Remember to include at least one blank line between each MS/MS dataset. A delimiter between datasets is essential because the DTA format is relatively unstructured. Without a delimiter, the first line of a new dataset (peptide mass, charge) might be just another line from the previous dataset (fragment ion mass, intensity).

Utilities to concatenate DTA files automatically can be downloaded from the Xcalibur help page.

Micromass (PKL) Files

QTof users can export peak list data in either DTA or PKL format using the Micromass ProteinLynx package. Further information can be found here.

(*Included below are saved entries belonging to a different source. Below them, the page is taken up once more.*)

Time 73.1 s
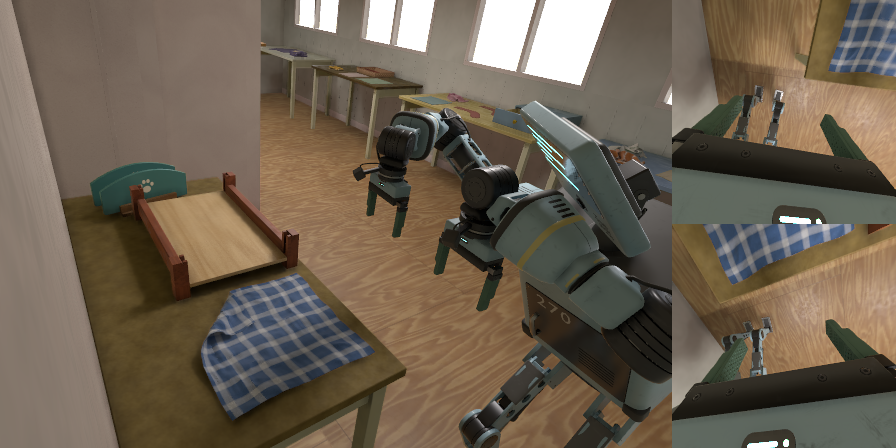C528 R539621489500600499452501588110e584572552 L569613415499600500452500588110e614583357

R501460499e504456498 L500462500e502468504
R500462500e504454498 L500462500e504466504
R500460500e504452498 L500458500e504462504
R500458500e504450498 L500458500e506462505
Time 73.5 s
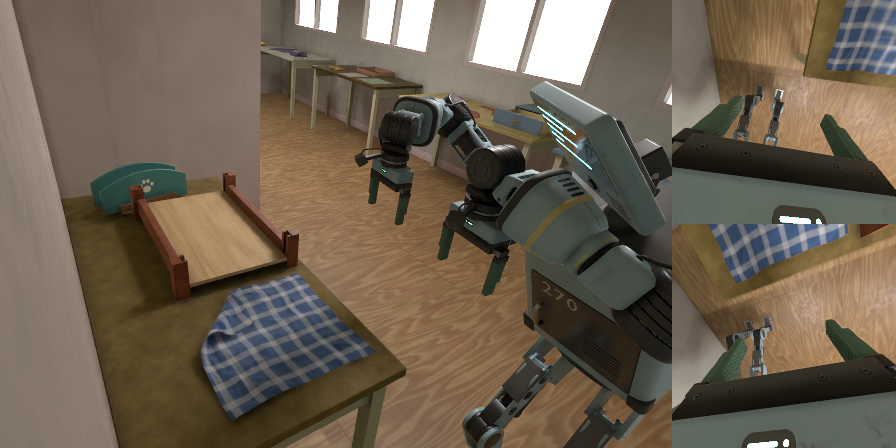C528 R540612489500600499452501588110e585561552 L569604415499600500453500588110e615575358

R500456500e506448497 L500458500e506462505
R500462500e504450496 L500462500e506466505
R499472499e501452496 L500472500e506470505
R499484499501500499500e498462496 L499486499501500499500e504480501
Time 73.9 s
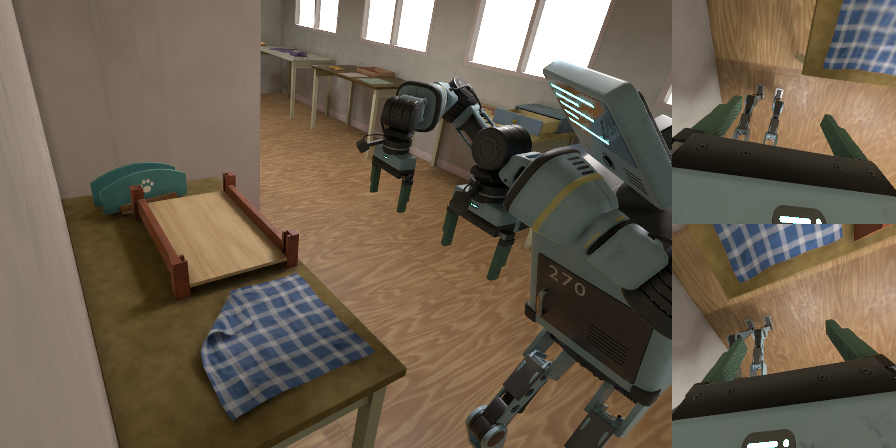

The PKL format is similar to the DTA file format, but supports multiple MS/MS datasets in a single file. The first line of a PKL dataset contains the observed m/z, intensity, and charge state of the precursor peptide as a triplet of space separated values. Subsequent lines contain space separated pairs of fragment ion m/z and intensity values.

Multiple MS/MS datasets are delimited by at least one blank line.

PerSeptive (.PKS)

PSD peak lists exported from Grams as .PKS files contain data from a single PSD spectrum. Since the .PKS format does not include details of the precursor peptide m/z, this information must be entered manually into the PRECURSOR and CHARGE form fields. This limitation also means that multiple spectra cannot be merged into a single data file.

Example of the .PKS file format:

"Peak Table"
OP=0
Center X Peak Y Left X Right X Time X Mass Difference Name
STD.Misc Height Left Y Right Y %Height,Width,%Area,%Quan,H/A
818.39992 4265.0000 818.39992 818.39992 81554.550 0 818.3999
C 0.? 0 4265.0000 4265.0000
820.42154 3765.0000 820.42154 820.42154 81616.547 0 820.4215
C 0.? 0 3765.0000 3765.0000
842.38252 2571.0000 842.10681 842.62999 82290.021 0 842.3825
C 0.? 0 1800.0000 1800.0000
.
.
.

Sciex API III

Peak lists exported from PE Sciex API III contain data from a single MS/MS spectrum. Since the file format does not include details of the precursor peptide m/z, this information must be entered manually into the PRECURSOR and CHARGE form fields. This limitation also means that multiple spectra cannot be merged into a single data file.

Example of PE Sciex peak list format:

287.50 650 287.5
301.00 1150 301.0
305.00 1150 305.0
315.00 6550 315.0
321.00 16,000 321.0
333.00 3050 333.0
333.50 1800 333.5
370.00 1550 370.0
.
.
.

Bruker (.XML)

Bruker XMASS and flexAnalysis save peak lists in a simple XML format. A DTD or XSD for the format is not publicly available. For each peak, Mascot takes the m/z value from the <mass> element and the intensity from the <absi> element.

The file format for MS/MS does not include details of the precursor peptide m/z, so this information must be entered manually into the PRECURSOR and CHARGE form fields. This limitation also means that multiple spectra cannot be merged into a single data file.

mzData (.XML)

Mascot supports mzData version 1.05. Follow the link for a schema document and further information.